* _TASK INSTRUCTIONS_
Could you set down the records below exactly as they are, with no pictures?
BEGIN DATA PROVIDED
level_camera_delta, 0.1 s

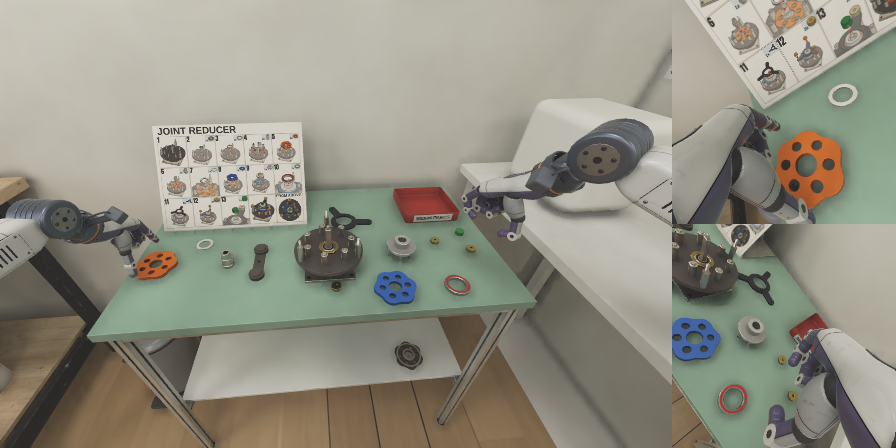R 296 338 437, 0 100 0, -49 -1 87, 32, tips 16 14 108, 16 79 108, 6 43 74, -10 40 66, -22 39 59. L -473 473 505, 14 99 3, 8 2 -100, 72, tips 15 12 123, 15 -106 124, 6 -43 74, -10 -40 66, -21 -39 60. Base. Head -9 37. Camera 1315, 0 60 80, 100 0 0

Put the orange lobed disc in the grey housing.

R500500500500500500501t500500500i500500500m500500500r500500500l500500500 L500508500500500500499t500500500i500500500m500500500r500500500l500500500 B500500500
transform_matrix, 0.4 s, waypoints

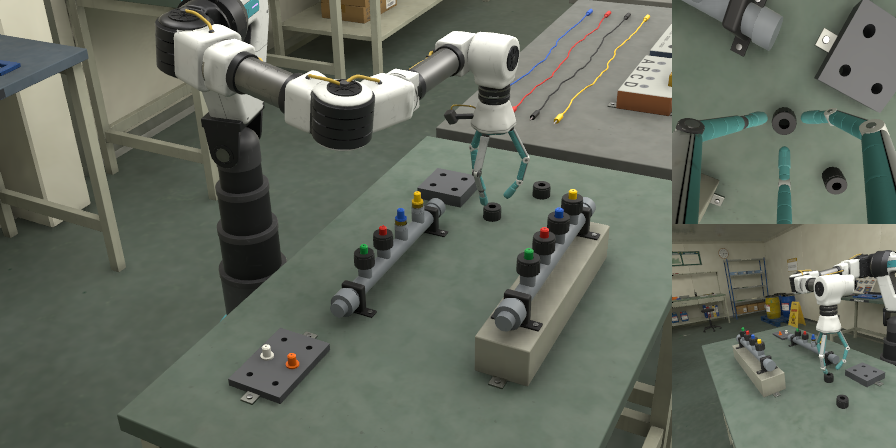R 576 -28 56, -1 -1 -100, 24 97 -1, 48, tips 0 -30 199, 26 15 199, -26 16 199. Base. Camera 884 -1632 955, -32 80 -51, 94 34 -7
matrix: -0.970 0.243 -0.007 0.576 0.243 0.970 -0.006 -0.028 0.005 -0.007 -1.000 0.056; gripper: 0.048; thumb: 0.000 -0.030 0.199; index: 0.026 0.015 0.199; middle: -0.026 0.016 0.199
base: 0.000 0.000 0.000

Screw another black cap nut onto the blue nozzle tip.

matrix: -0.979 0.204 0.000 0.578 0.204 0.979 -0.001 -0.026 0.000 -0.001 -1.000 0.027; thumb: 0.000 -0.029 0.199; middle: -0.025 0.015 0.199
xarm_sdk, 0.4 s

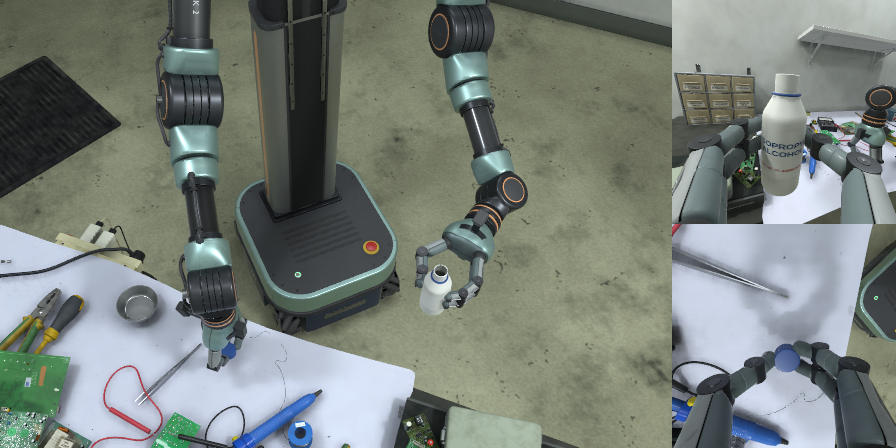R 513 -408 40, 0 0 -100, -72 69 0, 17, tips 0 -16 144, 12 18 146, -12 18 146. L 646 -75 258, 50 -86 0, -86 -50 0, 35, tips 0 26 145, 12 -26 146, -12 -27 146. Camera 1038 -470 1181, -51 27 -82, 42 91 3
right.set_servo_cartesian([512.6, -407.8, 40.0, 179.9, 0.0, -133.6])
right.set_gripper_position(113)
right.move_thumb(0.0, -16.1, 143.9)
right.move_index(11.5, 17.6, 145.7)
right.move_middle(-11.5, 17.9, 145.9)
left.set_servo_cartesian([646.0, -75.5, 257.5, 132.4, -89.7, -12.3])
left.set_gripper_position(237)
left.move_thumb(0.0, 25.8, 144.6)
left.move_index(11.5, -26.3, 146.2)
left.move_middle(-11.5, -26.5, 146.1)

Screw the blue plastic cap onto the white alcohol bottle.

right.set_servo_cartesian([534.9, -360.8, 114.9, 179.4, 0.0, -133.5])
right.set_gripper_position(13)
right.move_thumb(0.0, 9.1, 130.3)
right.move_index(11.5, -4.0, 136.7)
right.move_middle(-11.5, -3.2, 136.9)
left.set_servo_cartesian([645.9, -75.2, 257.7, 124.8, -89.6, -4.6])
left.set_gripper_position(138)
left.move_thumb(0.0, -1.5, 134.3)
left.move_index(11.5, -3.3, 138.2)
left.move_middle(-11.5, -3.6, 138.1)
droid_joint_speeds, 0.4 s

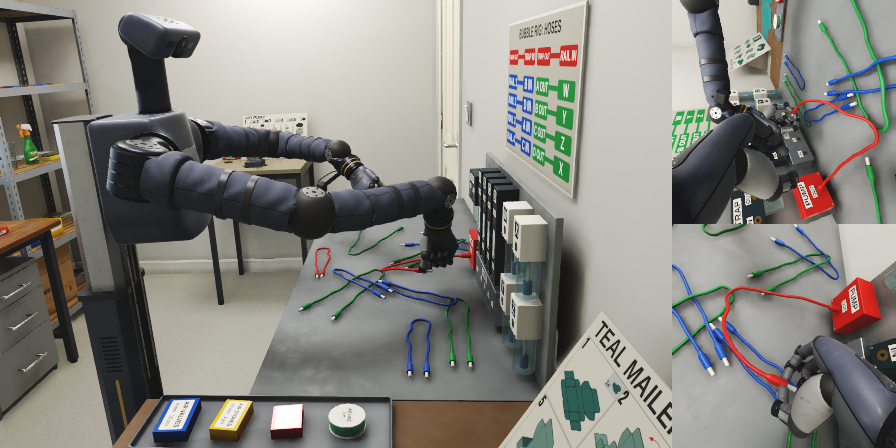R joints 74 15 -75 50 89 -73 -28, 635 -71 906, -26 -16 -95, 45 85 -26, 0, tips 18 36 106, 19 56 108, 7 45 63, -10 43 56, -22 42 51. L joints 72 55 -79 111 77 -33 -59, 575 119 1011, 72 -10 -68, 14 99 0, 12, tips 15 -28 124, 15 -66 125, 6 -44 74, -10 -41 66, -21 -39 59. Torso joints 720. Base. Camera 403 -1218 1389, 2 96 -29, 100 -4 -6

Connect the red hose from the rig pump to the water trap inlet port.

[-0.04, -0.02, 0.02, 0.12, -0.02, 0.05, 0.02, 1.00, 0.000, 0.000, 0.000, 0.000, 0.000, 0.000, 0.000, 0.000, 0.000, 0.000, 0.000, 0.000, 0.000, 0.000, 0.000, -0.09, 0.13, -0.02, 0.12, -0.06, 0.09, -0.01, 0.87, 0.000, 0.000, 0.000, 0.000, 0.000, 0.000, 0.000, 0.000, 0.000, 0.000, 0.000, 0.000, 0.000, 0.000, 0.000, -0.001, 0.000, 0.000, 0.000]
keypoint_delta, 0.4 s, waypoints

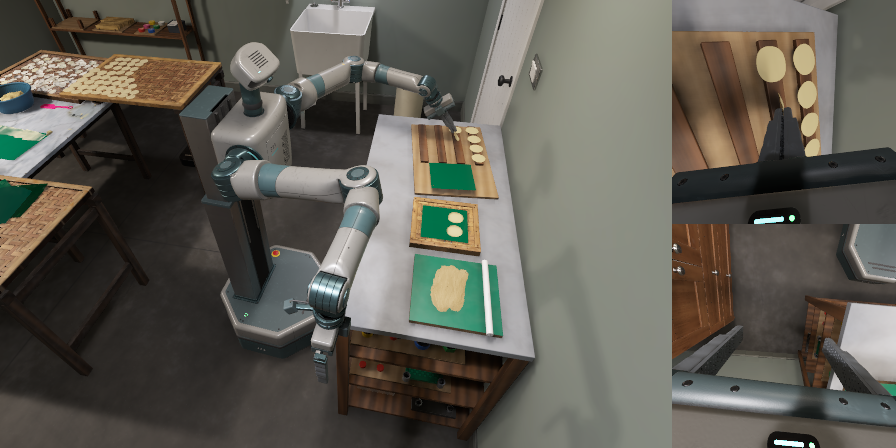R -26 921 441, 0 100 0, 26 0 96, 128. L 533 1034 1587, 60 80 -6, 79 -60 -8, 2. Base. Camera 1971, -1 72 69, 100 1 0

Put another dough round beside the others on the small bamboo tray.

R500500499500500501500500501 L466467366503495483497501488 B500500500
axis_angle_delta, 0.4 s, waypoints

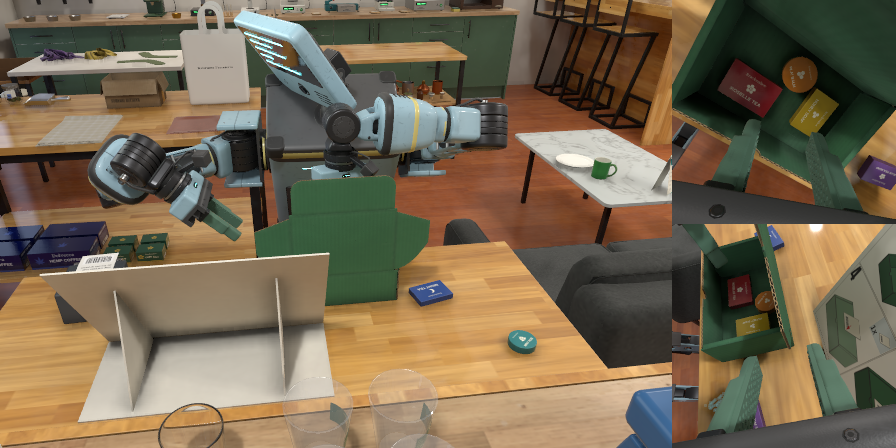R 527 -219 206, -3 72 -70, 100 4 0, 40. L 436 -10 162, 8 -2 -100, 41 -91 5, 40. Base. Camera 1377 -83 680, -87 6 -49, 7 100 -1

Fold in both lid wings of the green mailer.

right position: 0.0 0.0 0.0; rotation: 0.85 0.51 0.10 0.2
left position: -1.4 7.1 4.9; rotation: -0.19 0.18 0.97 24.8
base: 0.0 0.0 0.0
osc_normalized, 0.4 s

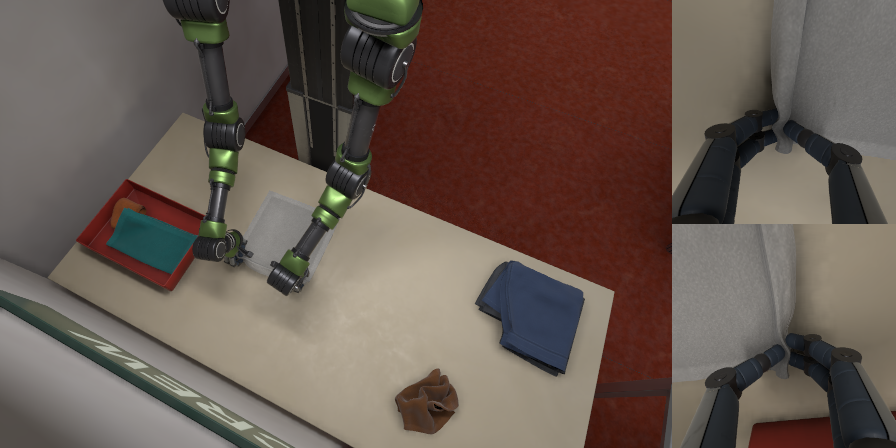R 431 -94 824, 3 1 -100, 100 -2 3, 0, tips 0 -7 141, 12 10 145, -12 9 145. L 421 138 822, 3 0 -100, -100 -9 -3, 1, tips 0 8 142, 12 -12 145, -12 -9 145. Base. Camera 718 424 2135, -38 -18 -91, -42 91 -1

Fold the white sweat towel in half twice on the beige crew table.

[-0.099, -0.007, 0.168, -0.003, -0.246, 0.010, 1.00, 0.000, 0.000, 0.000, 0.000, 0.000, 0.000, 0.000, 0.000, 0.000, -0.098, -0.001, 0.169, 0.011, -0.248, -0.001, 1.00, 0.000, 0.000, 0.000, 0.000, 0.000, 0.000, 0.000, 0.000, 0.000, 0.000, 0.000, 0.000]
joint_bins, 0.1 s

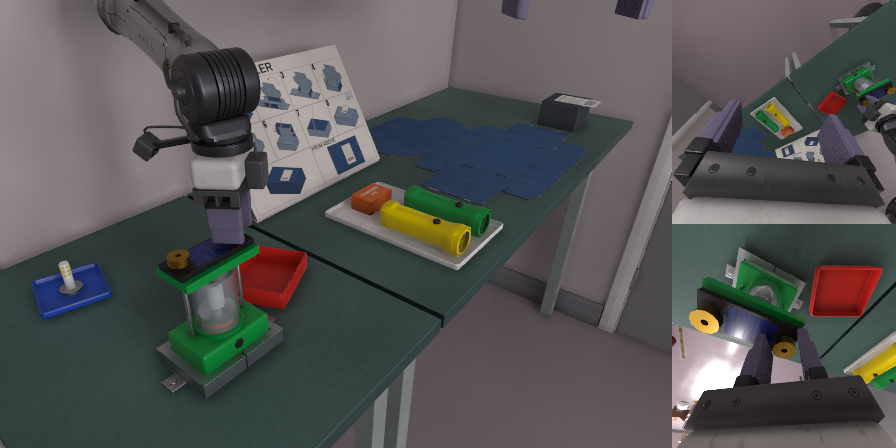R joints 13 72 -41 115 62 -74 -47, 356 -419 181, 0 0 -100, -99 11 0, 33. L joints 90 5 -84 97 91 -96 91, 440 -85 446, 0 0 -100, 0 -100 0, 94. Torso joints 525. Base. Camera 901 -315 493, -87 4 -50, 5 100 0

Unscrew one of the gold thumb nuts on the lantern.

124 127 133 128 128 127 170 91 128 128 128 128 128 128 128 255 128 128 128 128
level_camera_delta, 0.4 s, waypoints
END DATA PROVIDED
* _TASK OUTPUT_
level_camera_delta, 0.1 s

R 296 338 437, 0 100 0, -49 -1 87, 32, tips 16 14 108, 16 79 108, 6 43 74, -10 40 66, -22 39 59. L -473 473 505, 14 99 3, 8 2 -100, 72, tips 15 12 123, 15 -106 124, 6 -43 74, -10 -40 66, -21 -39 60. Base. Head -9 37. Camera 1315, 0 60 80, 100 0 0

Put the orange lobed disc in the grey housing.

R500500500500500500501t500500500i500500500m500500500r500500500l500500500 L500508500500500500499t500500500i500500500m500500500r500500500l500500500 B500500500
transform_matrix, 0.4 s, waypoints

R 576 -28 56, -1 -1 -100, 24 97 -1, 48, tips 0 -30 199, 26 15 199, -26 16 199. Base. Camera 884 -1632 955, -32 80 -51, 94 34 -7
matrix: -0.970 0.243 -0.007 0.576 0.243 0.970 -0.006 -0.028 0.005 -0.007 -1.000 0.056; gripper: 0.048; thumb: 0.000 -0.030 0.199; index: 0.026 0.015 0.199; middle: -0.026 0.016 0.199
base: 0.000 0.000 0.000

Screw another black cap nut onto the blue nozzle tip.

matrix: -0.979 0.204 0.000 0.578 0.204 0.979 -0.001 -0.026 0.000 -0.001 -1.000 0.027; thumb: 0.000 -0.029 0.199; middle: -0.025 0.015 0.199
xarm_sdk, 0.4 s

R 513 -408 40, 0 0 -100, -72 69 0, 17, tips 0 -16 144, 12 18 146, -12 18 146. L 646 -75 258, 50 -86 0, -86 -50 0, 35, tips 0 26 145, 12 -26 146, -12 -27 146. Camera 1038 -470 1181, -51 27 -82, 42 91 3
right.set_servo_cartesian([512.6, -407.8, 40.0, 179.9, 0.0, -133.6])
right.set_gripper_position(113)
right.move_thumb(0.0, -16.1, 143.9)
right.move_index(11.5, 17.6, 145.7)
right.move_middle(-11.5, 17.9, 145.9)
left.set_servo_cartesian([646.0, -75.5, 257.5, 132.4, -89.7, -12.3])
left.set_gripper_position(237)
left.move_thumb(0.0, 25.8, 144.6)
left.move_index(11.5, -26.3, 146.2)
left.move_middle(-11.5, -26.5, 146.1)

Screw the blue plastic cap onto the white alcohol bottle.

right.set_servo_cartesian([534.9, -360.8, 114.9, 179.4, 0.0, -133.5])
right.set_gripper_position(13)
right.move_thumb(0.0, 9.1, 130.3)
right.move_index(11.5, -4.0, 136.7)
right.move_middle(-11.5, -3.2, 136.9)
left.set_servo_cartesian([645.9, -75.2, 257.7, 124.8, -89.6, -4.6])
left.set_gripper_position(138)
left.move_thumb(0.0, -1.5, 134.3)
left.move_index(11.5, -3.3, 138.2)
left.move_middle(-11.5, -3.6, 138.1)
droid_joint_speeds, 0.4 s

R joints 74 15 -75 50 89 -73 -28, 635 -71 906, -26 -16 -95, 45 85 -26, 0, tips 18 36 106, 19 56 108, 7 45 63, -10 43 56, -22 42 51. L joints 72 55 -79 111 77 -33 -59, 575 119 1011, 72 -10 -68, 14 99 0, 12, tips 15 -28 124, 15 -66 125, 6 -44 74, -10 -41 66, -21 -39 59. Torso joints 720. Base. Camera 403 -1218 1389, 2 96 -29, 100 -4 -6

Connect the red hose from the rig pump to the water trap inlet port.

[-0.04, -0.02, 0.02, 0.12, -0.02, 0.05, 0.02, 1.00, 0.000, 0.000, 0.000, 0.000, 0.000, 0.000, 0.000, 0.000, 0.000, 0.000, 0.000, 0.000, 0.000, 0.000, 0.000, -0.09, 0.13, -0.02, 0.12, -0.06, 0.09, -0.01, 0.87, 0.000, 0.000, 0.000, 0.000, 0.000, 0.000, 0.000, 0.000, 0.000, 0.000, 0.000, 0.000, 0.000, 0.000, 0.000, -0.001, 0.000, 0.000, 0.000]
keypoint_delta, 0.4 s, waypoints

R -26 921 441, 0 100 0, 26 0 96, 128. L 533 1034 1587, 60 80 -6, 79 -60 -8, 2. Base. Camera 1971, -1 72 69, 100 1 0

Put another dough round beside the others on the small bamboo tray.

R500500499500500501500500501 L466467366503495483497501488 B500500500
axis_angle_delta, 0.4 s, waypoints

R 527 -219 206, -3 72 -70, 100 4 0, 40. L 436 -10 162, 8 -2 -100, 41 -91 5, 40. Base. Camera 1377 -83 680, -87 6 -49, 7 100 -1

Fold in both lid wings of the green mailer.

right position: 0.0 0.0 0.0; rotation: 0.85 0.51 0.10 0.2
left position: -1.4 7.1 4.9; rotation: -0.19 0.18 0.97 24.8
base: 0.0 0.0 0.0
osc_normalized, 0.4 s

R 431 -94 824, 3 1 -100, 100 -2 3, 0, tips 0 -7 141, 12 10 145, -12 9 145. L 421 138 822, 3 0 -100, -100 -9 -3, 1, tips 0 8 142, 12 -12 145, -12 -9 145. Base. Camera 718 424 2135, -38 -18 -91, -42 91 -1

Fold the white sweat towel in half twice on the beige crew table.

[-0.099, -0.007, 0.168, -0.003, -0.246, 0.010, 1.00, 0.000, 0.000, 0.000, 0.000, 0.000, 0.000, 0.000, 0.000, 0.000, -0.098, -0.001, 0.169, 0.011, -0.248, -0.001, 1.00, 0.000, 0.000, 0.000, 0.000, 0.000, 0.000, 0.000, 0.000, 0.000, 0.000, 0.000, 0.000]
joint_bins, 0.1 s

R joints 13 72 -41 115 62 -74 -47, 356 -419 181, 0 0 -100, -99 11 0, 33. L joints 90 5 -84 97 91 -96 91, 440 -85 446, 0 0 -100, 0 -100 0, 94. Torso joints 525. Base. Camera 901 -315 493, -87 4 -50, 5 100 0

Unscrew one of the gold thumb nuts on the lantern.

124 127 133 128 128 127 170 91 128 128 128 128 128 128 128 255 128 128 128 128
level_camera_delta, 0.4 s, waypoints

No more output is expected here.